The National review – dependable dose of broody euphoria and empathy

All Points East festival, Victoria Park, London
The US rock band tease two new songs in an expertly paced set that serves casual and hardcore fans alike

Are the National the most important American alternative group of their generation? Perhaps, though it would be as much from their members’ activities outside the parent band as because of their own music. Bryce and Aaron Dessner, the twin brothers who play guitar and write the music, have become central collaborators and curators to a whole swathe of American music, running festivals and writing and producing with everyone from Kronos Quartet to Taylor Swift. Evidently, their creative needs cannot be contained within a rock band.
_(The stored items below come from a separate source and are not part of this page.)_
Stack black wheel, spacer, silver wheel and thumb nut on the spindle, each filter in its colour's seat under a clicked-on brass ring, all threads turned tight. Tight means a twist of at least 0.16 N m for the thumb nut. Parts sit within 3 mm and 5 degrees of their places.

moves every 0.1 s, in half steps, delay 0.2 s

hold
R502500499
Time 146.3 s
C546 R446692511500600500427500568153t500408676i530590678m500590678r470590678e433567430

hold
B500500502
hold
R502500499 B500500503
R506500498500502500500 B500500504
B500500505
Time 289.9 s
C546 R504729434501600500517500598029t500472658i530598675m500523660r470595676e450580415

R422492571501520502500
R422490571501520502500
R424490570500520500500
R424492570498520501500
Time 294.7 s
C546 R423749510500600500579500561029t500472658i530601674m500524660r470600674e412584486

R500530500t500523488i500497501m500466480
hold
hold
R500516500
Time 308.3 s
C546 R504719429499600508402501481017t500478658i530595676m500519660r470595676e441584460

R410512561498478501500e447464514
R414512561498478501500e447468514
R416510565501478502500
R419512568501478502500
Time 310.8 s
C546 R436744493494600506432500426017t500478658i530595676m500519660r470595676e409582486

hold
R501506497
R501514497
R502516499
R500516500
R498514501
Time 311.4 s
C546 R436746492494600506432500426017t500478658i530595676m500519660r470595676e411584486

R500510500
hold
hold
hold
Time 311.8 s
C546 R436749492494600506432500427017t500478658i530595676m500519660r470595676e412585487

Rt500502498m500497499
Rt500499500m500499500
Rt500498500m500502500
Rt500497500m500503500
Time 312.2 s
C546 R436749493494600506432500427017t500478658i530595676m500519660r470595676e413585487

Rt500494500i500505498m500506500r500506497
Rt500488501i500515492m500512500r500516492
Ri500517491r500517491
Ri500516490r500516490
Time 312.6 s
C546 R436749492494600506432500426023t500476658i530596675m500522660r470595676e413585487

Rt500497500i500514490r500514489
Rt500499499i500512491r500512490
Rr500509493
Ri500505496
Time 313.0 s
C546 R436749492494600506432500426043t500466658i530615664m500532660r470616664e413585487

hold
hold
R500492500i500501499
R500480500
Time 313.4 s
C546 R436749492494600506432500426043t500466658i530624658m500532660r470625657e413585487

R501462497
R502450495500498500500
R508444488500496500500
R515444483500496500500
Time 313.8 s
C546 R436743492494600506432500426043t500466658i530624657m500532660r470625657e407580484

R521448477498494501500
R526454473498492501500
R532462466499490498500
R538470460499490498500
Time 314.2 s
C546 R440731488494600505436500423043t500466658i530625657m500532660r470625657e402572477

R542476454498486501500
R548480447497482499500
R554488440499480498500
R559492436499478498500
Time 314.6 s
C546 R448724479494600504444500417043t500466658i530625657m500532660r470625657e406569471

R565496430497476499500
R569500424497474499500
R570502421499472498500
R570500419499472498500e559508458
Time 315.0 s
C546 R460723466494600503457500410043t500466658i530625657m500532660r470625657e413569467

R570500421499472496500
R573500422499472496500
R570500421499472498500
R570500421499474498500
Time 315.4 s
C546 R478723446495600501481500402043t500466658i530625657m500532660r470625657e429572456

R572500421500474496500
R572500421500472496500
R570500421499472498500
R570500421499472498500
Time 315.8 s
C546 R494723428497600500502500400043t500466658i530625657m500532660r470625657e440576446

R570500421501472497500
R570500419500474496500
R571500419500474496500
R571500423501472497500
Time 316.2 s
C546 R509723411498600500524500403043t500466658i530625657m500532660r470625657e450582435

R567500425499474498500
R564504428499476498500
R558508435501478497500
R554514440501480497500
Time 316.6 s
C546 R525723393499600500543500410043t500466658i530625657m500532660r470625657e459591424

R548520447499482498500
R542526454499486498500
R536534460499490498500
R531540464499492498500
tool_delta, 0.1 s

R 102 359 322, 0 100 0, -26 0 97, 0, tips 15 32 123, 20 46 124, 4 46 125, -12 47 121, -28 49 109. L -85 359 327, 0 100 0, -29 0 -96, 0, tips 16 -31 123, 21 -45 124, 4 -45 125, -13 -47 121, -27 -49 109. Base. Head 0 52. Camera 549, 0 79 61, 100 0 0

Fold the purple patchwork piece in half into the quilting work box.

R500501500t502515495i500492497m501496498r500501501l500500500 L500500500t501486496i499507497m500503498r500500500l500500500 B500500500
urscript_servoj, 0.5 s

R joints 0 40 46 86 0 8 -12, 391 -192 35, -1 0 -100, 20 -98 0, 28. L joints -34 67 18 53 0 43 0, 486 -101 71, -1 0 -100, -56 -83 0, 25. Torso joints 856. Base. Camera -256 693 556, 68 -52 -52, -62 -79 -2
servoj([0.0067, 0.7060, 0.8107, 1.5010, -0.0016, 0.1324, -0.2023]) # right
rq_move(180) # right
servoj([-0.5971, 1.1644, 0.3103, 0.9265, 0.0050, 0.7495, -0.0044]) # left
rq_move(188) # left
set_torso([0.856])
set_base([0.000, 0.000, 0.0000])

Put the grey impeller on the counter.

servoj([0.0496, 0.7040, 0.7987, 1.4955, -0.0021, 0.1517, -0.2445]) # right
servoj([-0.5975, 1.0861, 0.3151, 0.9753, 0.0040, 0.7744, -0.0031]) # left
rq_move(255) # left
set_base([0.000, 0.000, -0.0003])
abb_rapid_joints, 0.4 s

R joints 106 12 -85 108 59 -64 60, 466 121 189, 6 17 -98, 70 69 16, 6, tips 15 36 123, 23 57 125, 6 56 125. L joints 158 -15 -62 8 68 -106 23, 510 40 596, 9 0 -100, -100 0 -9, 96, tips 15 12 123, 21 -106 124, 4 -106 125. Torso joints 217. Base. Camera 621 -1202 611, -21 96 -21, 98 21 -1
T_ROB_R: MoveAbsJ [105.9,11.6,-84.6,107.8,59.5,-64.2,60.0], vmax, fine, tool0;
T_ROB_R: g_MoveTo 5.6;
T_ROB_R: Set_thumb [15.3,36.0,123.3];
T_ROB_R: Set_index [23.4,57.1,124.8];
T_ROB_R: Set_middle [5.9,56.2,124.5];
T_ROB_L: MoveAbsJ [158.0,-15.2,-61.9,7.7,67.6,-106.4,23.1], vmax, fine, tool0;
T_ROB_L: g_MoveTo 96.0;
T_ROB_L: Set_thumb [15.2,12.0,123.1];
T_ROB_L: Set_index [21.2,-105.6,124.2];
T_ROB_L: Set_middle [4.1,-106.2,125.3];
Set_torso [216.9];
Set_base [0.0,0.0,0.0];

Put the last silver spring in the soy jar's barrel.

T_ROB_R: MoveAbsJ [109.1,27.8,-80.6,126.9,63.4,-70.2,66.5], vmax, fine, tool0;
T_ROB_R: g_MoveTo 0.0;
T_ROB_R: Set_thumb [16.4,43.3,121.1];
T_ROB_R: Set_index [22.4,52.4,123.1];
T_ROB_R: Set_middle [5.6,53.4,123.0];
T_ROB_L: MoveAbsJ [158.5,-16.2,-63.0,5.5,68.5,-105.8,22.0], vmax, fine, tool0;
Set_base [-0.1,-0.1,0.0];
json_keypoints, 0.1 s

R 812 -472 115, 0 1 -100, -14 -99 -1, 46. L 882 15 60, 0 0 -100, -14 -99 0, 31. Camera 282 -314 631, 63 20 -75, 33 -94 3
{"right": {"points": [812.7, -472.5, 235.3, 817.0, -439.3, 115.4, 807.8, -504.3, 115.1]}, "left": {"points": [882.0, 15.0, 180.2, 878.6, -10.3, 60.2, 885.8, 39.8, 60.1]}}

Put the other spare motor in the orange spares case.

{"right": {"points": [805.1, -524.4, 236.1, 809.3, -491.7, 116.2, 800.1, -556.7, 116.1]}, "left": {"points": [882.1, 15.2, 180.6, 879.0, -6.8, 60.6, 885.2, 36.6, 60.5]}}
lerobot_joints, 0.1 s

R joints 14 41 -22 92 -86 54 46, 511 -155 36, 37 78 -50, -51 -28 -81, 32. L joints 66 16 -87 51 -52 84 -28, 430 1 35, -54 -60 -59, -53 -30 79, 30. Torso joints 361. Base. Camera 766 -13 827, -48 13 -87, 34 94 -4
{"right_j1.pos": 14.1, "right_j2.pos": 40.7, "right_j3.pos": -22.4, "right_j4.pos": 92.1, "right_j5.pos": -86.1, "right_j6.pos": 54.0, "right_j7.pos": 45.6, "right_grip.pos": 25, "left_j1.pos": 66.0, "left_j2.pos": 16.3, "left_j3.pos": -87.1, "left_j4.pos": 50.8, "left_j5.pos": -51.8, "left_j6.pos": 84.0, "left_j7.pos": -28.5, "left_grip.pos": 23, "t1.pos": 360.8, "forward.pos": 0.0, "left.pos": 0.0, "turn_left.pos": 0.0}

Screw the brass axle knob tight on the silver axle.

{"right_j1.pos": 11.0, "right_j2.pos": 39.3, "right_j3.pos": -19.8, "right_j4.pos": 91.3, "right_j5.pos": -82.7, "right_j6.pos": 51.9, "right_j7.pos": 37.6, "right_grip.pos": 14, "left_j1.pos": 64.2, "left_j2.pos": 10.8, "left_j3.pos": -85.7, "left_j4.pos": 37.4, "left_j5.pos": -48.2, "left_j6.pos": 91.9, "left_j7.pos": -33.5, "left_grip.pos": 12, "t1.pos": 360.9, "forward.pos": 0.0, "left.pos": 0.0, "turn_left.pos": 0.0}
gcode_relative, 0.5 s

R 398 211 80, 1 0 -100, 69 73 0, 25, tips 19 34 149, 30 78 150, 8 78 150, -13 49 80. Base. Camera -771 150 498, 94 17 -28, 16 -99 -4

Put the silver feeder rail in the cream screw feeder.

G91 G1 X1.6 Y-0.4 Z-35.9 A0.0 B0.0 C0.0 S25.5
It’s not hard to hear why they are so sought after. For all that at one level, the National are an absolutely conventional alt-rock band – a bit broody, a bit euphoric, a bit anxious, a bit triumphant, a bit quiet, a bit loud – there’s something gauzy and unpindownable about them. It is not meant as a slight to say they are Coldplay for those who fancy themselves cool – they, too, communicate emotion as much through sound as words, building moods and offering moments of release when lowering verses erupt into soaring choruses.

Matt Berninger.
Mild contortions … Matt Berninger. Photograph: Lorne Thomson/Redferns

Their 90 minutes in an east London park are expertly paced – they do play new songs but not ones to send punters to the bar. Tropic Morning News (Haversham) has the directness of U2, all buzzing guitars and insistent pace and the kind of lyric that allows everyone to feel seen – “I was suffering more than I let on … What happened to the wavelength we were on?” Then the new, surprise single, Weird Goodbyes – with Fleet Foxes’ Robin Pecknold taking the place of guest vocalist Justin Vernon – which is already greeted like an old friend.

But the casual fans are given their treats, rather than forced to munch through greens before getting dessert. A thrilling Bloodbuzz Ohio comes early in the set, offering the first singalong, albeit an unlikely lyric for mass communion: “I was carried to Ohio in a swarm of bees.” They indulge the sentimental with I Need My Girl and Pink Rabbits – the latter dedicated by singer Matt Berninger to his parents on their 55th wedding anniversary – love songs more lyrically direct than most of their oeuvre.

That said, 24 years into their career, there is sometimes a risk of the National flying on autopilot. It’s not surprising that Berninger no longer has the unpredictable anxiety he brought to the stage earlier in their career, but these days his mild contortions have the air of someone doing improv as an eccentric college professor giving a particularly thorny lecture on James Joyce.

And you could, if you wished, construct a National song by numbers: have Bryan Devendorf roll around his toms for a bit, while his brother Scott gets all stormy on bass; have Berninger offer some non-specific lyrics that signify profundity without actually meaning very much, then have the Dessners bring it all together for a rousing refrain. There is, really, quite a lot of that.

Still, they are so expert at what they do, and make such a clear and direct connection with those who love them, that it is impossible not to get carried away on waves of pleasure. They deserve to be an important group.